Tuesday, March 24, 2009

How to tell if you're listening to a smart person

I had never thought of this ad hoc intelligence test -- Stephen Dubner on the Freakonomics blog says:

As a writer, I enjoy listening to people speak and, when they’re in the middle of a particularly interesting sentence, I try to imagine how I’d like to see it finished.

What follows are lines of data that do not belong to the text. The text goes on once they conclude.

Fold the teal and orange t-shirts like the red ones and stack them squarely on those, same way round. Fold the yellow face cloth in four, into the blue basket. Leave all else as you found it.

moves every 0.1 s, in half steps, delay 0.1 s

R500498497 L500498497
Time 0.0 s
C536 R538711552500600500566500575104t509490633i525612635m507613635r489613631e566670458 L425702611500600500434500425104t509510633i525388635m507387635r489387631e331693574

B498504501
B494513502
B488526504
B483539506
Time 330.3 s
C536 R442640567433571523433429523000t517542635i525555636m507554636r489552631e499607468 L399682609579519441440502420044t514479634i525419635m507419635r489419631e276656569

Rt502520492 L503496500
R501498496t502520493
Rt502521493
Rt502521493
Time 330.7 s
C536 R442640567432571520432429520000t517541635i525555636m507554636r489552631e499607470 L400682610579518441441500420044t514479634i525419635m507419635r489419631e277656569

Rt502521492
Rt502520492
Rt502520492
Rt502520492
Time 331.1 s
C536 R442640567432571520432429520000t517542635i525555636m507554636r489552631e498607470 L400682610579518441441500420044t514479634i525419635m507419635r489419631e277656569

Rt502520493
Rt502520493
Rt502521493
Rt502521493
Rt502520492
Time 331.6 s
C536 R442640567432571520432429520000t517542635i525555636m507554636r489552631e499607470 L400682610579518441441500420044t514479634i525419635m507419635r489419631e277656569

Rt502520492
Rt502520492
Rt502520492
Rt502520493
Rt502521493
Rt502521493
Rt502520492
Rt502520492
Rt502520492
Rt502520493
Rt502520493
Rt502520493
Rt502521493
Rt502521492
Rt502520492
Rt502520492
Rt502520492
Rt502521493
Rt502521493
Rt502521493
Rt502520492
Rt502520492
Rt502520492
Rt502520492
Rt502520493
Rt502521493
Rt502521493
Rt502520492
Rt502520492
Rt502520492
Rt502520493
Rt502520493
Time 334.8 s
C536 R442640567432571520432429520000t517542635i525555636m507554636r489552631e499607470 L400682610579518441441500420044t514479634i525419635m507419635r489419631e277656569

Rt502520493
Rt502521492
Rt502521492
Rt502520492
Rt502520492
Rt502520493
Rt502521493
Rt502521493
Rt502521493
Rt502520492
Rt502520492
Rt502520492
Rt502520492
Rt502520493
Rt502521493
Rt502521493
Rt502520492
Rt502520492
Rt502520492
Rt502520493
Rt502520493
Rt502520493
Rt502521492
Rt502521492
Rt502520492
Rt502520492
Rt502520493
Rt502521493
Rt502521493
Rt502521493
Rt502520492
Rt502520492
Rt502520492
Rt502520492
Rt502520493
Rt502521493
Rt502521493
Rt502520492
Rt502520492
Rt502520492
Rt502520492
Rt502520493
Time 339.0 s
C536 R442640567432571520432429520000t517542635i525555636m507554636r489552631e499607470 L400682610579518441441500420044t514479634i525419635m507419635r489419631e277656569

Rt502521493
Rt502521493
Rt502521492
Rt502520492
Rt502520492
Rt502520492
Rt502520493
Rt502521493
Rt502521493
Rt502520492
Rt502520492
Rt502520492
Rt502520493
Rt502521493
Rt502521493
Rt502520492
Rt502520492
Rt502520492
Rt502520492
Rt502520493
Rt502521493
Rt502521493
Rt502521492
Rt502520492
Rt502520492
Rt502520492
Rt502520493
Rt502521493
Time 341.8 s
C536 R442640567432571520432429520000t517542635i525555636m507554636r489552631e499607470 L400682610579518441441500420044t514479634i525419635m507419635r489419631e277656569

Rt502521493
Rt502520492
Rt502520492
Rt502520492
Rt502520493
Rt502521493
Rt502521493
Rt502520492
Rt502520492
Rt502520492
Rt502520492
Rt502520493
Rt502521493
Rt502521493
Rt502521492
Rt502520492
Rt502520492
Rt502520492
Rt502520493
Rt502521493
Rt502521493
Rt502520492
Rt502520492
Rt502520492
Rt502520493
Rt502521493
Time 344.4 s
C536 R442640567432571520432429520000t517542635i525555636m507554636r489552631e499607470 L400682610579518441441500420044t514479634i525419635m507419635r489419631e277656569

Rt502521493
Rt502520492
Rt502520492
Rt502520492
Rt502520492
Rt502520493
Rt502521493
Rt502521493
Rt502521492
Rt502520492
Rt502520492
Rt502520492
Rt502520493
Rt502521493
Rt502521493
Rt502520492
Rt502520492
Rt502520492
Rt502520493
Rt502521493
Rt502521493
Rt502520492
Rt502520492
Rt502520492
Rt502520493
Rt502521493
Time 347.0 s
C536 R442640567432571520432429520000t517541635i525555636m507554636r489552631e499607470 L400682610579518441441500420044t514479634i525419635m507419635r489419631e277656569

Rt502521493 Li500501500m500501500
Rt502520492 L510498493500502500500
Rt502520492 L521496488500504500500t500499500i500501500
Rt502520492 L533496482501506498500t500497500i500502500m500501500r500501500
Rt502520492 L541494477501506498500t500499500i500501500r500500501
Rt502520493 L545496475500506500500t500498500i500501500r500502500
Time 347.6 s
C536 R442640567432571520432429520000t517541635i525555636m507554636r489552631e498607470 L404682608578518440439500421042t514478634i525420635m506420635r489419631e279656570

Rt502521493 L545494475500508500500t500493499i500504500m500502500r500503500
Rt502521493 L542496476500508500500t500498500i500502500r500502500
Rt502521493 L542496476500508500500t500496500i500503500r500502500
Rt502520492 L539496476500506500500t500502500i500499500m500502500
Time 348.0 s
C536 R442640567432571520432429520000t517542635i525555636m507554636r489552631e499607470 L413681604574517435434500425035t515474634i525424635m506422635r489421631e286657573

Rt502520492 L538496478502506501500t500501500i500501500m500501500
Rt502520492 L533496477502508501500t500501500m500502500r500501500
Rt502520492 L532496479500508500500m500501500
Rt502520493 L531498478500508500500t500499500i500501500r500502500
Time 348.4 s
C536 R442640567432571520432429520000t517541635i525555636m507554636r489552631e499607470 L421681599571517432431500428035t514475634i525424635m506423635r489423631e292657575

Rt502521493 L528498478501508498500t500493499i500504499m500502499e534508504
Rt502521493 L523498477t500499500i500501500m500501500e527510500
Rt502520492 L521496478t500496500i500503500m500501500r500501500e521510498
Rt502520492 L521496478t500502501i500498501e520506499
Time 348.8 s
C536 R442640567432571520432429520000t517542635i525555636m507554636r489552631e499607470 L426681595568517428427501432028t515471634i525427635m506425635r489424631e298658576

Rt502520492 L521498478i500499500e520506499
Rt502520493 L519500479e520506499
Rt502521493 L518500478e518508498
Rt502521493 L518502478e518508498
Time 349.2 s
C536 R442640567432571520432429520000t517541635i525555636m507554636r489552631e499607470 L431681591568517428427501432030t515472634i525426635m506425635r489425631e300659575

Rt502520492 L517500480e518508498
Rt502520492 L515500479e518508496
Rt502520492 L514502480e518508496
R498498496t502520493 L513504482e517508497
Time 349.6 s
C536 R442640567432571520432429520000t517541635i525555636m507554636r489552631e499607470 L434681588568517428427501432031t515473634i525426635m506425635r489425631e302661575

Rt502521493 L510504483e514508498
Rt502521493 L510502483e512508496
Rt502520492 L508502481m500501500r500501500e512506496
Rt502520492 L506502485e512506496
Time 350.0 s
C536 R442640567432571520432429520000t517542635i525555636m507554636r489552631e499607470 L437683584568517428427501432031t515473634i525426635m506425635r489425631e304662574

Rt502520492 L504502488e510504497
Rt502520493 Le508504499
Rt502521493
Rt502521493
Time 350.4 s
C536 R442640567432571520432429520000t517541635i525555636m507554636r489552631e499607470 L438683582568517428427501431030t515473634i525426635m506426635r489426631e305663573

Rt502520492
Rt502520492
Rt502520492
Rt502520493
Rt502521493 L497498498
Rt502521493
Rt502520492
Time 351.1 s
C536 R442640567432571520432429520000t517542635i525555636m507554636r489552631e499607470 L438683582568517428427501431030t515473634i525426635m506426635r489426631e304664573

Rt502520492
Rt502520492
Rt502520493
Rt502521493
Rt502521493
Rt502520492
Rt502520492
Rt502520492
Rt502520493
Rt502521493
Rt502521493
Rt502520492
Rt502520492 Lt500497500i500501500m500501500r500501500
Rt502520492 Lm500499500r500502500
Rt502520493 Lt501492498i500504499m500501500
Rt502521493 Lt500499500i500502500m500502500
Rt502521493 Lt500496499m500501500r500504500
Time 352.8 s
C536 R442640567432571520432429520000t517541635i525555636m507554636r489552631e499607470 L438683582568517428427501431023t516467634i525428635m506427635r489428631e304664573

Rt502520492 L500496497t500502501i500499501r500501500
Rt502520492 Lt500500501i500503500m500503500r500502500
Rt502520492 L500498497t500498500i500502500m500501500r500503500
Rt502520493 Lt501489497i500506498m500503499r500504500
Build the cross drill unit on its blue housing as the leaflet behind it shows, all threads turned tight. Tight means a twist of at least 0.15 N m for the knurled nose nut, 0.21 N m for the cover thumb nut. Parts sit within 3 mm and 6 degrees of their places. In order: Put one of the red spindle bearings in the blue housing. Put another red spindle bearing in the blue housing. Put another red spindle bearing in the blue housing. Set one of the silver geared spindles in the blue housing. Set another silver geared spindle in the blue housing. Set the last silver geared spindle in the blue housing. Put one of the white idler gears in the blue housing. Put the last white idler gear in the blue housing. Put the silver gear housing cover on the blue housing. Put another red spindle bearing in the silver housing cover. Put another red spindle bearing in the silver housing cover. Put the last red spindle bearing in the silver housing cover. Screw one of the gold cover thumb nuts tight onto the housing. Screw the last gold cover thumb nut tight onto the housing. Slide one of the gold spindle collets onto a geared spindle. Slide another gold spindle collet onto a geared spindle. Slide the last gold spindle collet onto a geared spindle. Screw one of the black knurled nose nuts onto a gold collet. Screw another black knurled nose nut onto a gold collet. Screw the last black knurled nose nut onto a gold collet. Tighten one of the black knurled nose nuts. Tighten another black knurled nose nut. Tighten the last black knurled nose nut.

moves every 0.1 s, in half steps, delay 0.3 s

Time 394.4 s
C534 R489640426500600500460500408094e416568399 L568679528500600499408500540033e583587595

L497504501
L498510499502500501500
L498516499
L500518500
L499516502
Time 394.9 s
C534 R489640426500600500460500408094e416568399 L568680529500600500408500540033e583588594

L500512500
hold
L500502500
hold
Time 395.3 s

Usually I am disappointed. But with some select people, the payoff is far greater than I could have imagined. They have something to say that’s remarkably insightful or unexpected or even just articulate in a way that takes your breath away.
I could do without the overstated "takes your breath away" rhetoric, but aside from that, it seems like a useful test, though there's an obvious risk of becoming overly judgmental.

Dubner gives 3 examples: President Obama, classical pianist Glenn Gould, and some sports guy who wrote a book about some other sports guy. Click the above link if you're interested in the specific explanations.

Dubner adds:
In each case, the subject spoke with what I can only characterize as total intelligence — a lot of mental horsepower, to be sure, but also nuance, precision, conceptual and practical elements combined in the same sentence, and psychological astuteness.

I guess, therefore, that if I were asked to define what it means to be “smart” in this day and age, those are the characteristics I’d list. I know a lot of super-brainy people who don’t express themselves well; I know a lot of psychologically astute people who haven’t a whiff of organization or precision about them; I know a lot of articulate people who can’t see the big picture. But if I were friends with either Obama, [that sports guy], or Gould, I’d have to say that they were the smartest people I know. (Sadly, I’m not.)
I don't understand why he focuses on "President Obama's first press conference" (the prime-time address in early February where he pitched the economic stimulus plan). I'm fine with Dubner using Obama as an example of a smart person. But as for that specific press conference, I agree with this review — it was unusually long-winded and meandering. ("Obama seemed like he was channeling a particularly loquacious combination of Joe Biden, Bill Clinton, and the ghost of Hubert Humphrey. . . . Obama radiated the sense of a leader who has digested too many economic briefings and memorized too many talking points in preparation for his primetime rendezvous with the public.")

It's also weird that he starts out equating intelligence with finishing your sentence with unexpected insight, but he never gives any example of a sentence by any of those 3 people (or anyone else) that ended unexpectedly. So I was disappointed with how he finished his blog post.

As for Dubner's analysis of what makes someone intelligent — "nuance," "precision," "conceptual"/"practical," and "psychologically astute" — I'm not sure. Someone who had all those qualities in their conversation would probably be interesting to listen to. But do they add up to "intelligence"? Maybe they add up to "how to sound intelligent."

UPDATE: My dad has a good intelligence test:
whether a person, if asked to explain himself, is capable of doing so in different, clearer terms than he used the first time.
Unfortunately, it's all too common to see people trying to project intelligence through precisely the opposite approach: persistently explaining things in obfuscatory terms. I keep coming back to this passage from an essay by John Kenneth Galbraith (previously blogged):
Complexity and obscurity have professional value—they are the academic equivalents of apprenticeship rules in the building trades. They exclude the outsiders, keep down the competition, preserve the image of a privileged or priestly class. The man who makes things clear is a scab. He is criticized less for his clarity than for his treachery.